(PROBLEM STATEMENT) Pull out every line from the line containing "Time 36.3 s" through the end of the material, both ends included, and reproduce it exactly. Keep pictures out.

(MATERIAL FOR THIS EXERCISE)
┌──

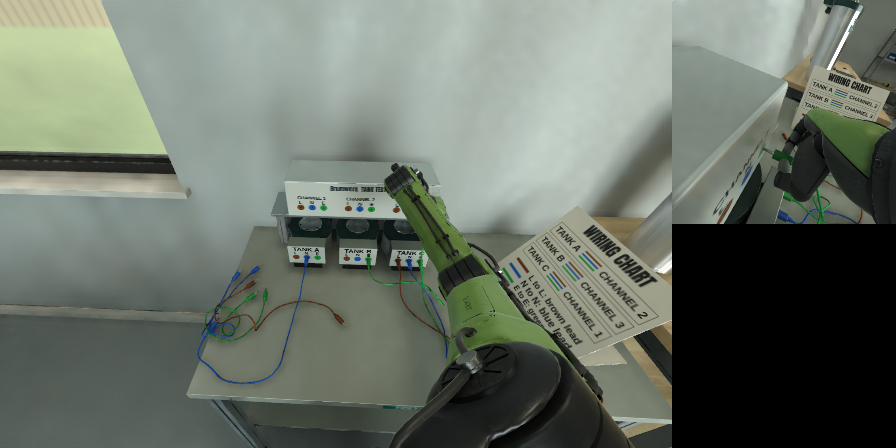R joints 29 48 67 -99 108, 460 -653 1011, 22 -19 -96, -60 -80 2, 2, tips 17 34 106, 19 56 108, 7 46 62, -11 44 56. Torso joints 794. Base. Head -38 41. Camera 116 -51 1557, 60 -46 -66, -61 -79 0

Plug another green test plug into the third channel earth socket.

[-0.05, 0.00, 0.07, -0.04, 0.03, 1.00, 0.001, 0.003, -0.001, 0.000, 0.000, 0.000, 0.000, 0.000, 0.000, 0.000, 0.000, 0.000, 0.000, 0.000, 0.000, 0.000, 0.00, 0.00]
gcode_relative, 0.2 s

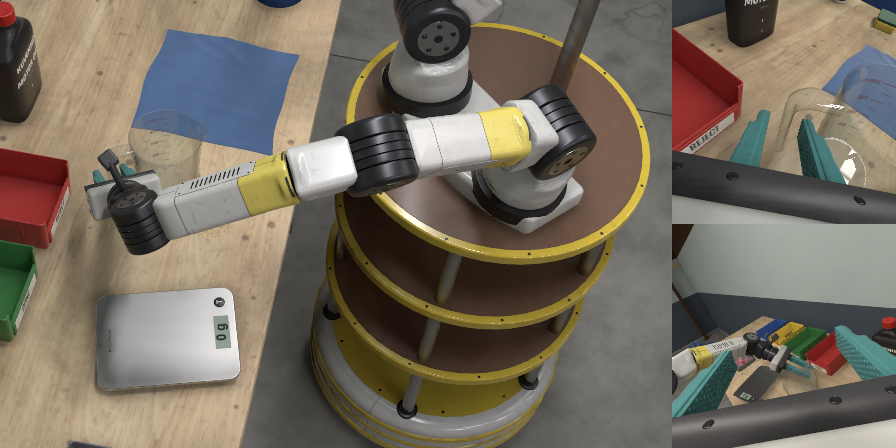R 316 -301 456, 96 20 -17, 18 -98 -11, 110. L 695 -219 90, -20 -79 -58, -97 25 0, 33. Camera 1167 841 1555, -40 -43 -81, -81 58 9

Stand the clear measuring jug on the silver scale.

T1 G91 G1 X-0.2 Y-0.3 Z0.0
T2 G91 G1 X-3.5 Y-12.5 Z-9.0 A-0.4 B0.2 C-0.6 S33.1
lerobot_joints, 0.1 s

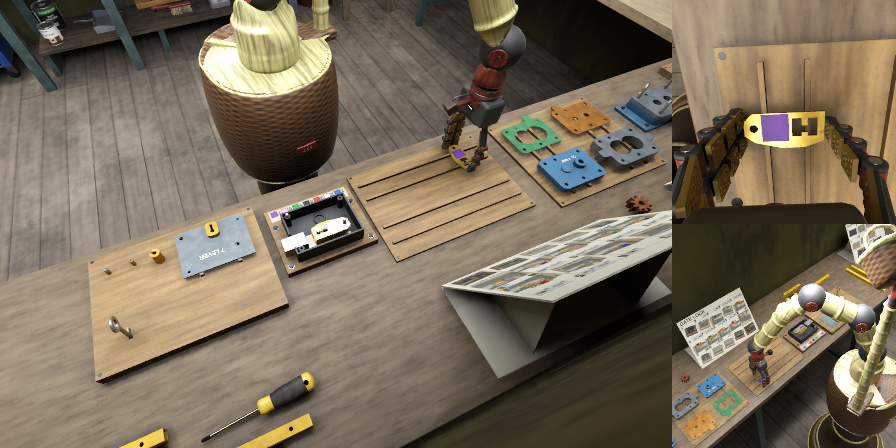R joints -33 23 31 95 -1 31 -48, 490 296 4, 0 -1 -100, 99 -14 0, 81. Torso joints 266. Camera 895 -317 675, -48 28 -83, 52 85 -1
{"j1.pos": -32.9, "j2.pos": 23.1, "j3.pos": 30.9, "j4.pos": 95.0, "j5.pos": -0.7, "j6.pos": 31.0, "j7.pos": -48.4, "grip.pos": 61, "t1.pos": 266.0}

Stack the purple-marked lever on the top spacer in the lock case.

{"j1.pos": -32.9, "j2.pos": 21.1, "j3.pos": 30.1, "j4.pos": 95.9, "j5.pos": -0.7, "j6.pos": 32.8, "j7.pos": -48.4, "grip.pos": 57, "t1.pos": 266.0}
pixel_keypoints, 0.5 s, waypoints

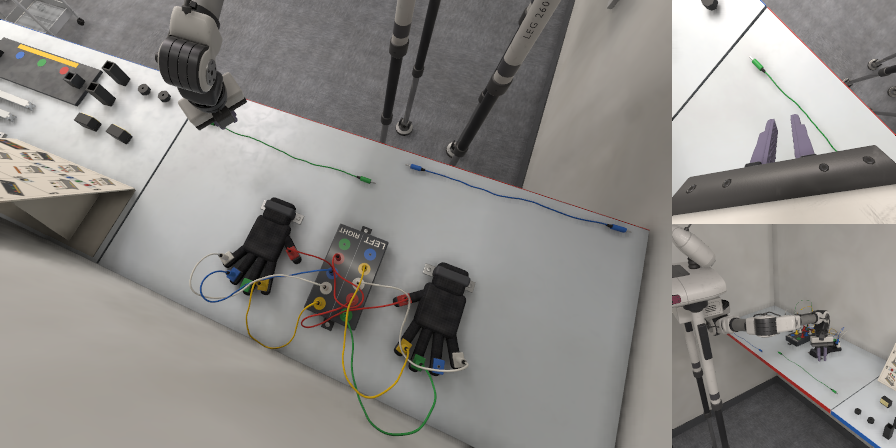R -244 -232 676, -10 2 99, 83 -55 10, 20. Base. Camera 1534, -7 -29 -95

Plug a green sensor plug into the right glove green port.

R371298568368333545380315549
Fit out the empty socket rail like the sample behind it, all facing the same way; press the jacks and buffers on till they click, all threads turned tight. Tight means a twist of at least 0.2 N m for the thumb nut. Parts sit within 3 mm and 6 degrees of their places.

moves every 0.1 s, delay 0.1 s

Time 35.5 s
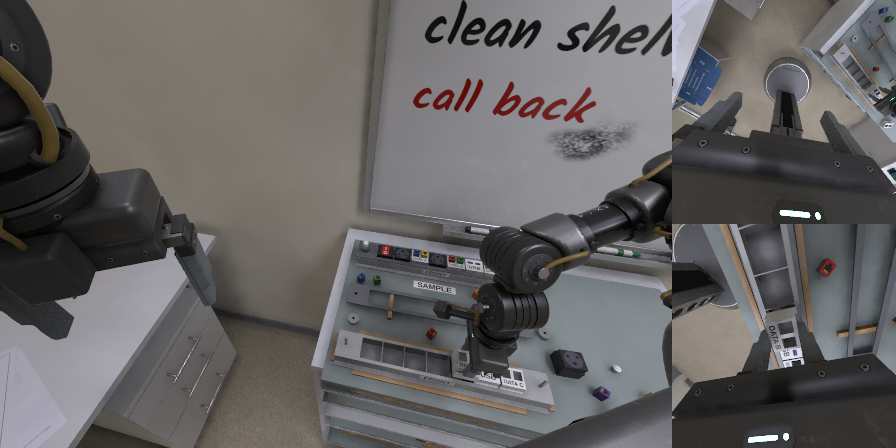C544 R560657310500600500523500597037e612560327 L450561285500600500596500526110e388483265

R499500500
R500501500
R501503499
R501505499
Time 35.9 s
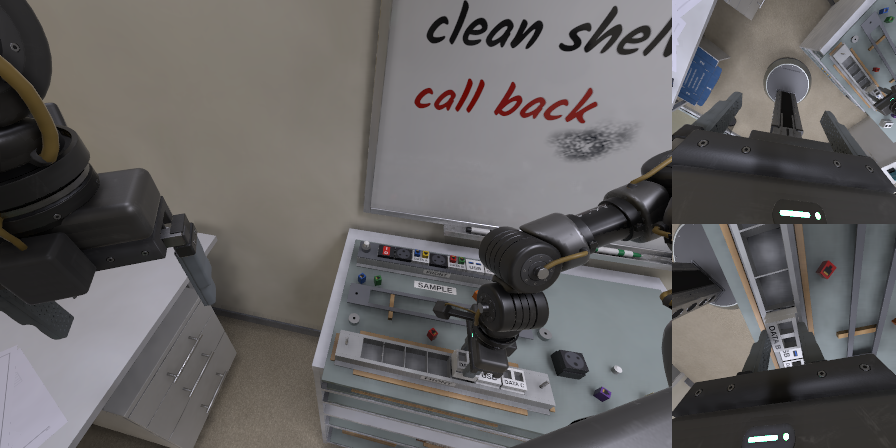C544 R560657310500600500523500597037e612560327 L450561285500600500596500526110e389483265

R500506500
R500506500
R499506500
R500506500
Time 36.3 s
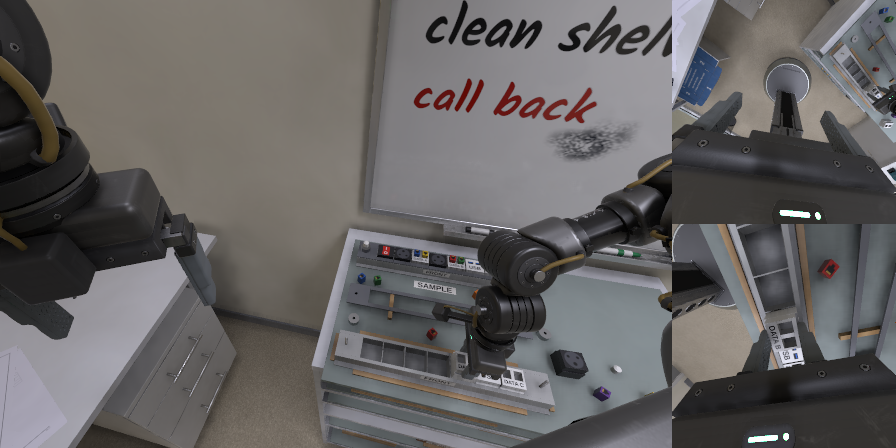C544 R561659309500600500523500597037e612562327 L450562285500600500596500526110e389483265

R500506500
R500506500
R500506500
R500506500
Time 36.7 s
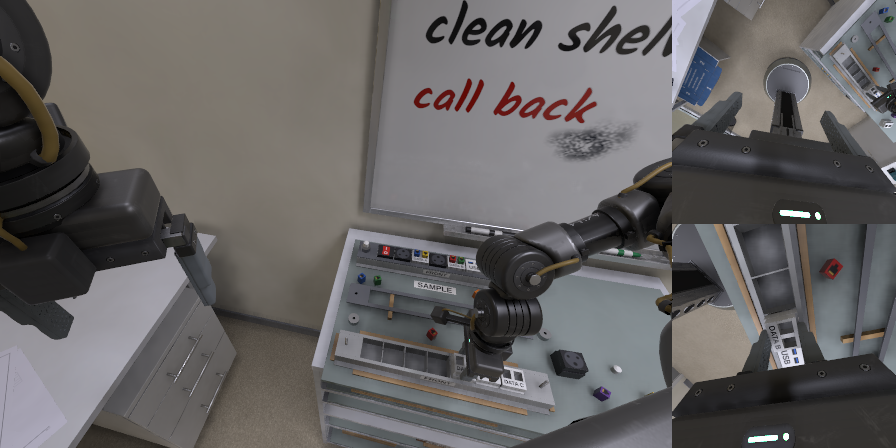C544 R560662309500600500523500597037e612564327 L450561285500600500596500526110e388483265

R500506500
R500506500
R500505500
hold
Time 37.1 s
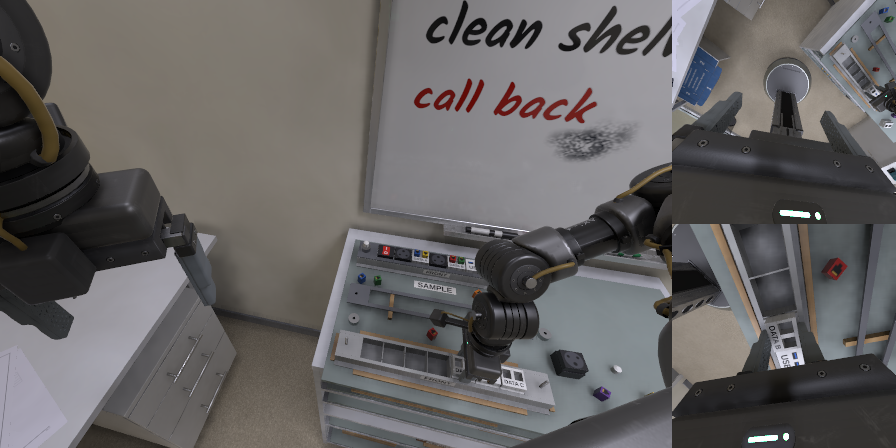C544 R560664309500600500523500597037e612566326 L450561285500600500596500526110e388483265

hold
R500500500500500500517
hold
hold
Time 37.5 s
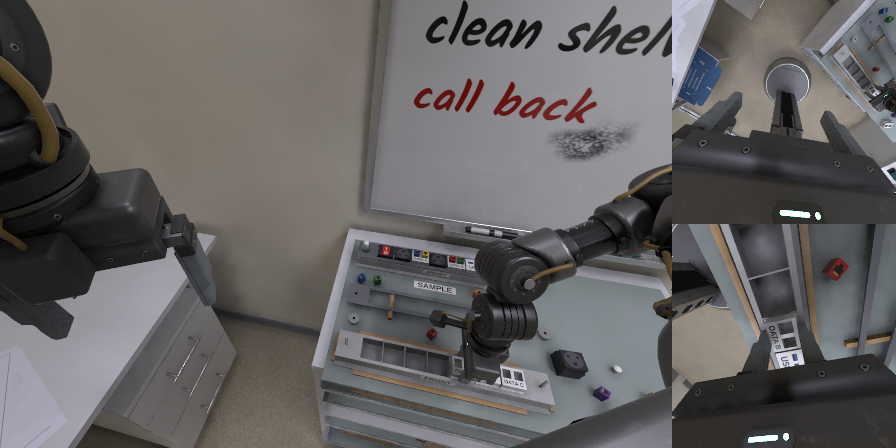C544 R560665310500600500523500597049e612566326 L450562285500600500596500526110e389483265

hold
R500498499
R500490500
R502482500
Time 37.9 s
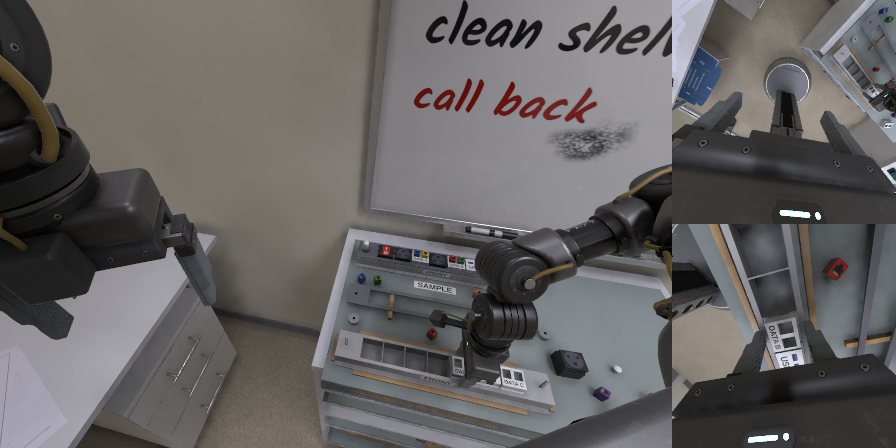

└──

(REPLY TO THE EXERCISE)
Time 36.3 s
C544 R561659309500600500523500597037e612562327 L450562285500600500596500526110e389483265

R500506500
R500506500
R500506500
R500506500
Time 36.7 s
C544 R560662309500600500523500597037e612564327 L450561285500600500596500526110e388483265

R500506500
R500506500
R500505500
hold
Time 37.1 s
C544 R560664309500600500523500597037e612566326 L450561285500600500596500526110e388483265

hold
R500500500500500500517
hold
hold
Time 37.5 s
C544 R560665310500600500523500597049e612566326 L450562285500600500596500526110e389483265

hold
R500498499
R500490500
R502482500
Time 37.9 s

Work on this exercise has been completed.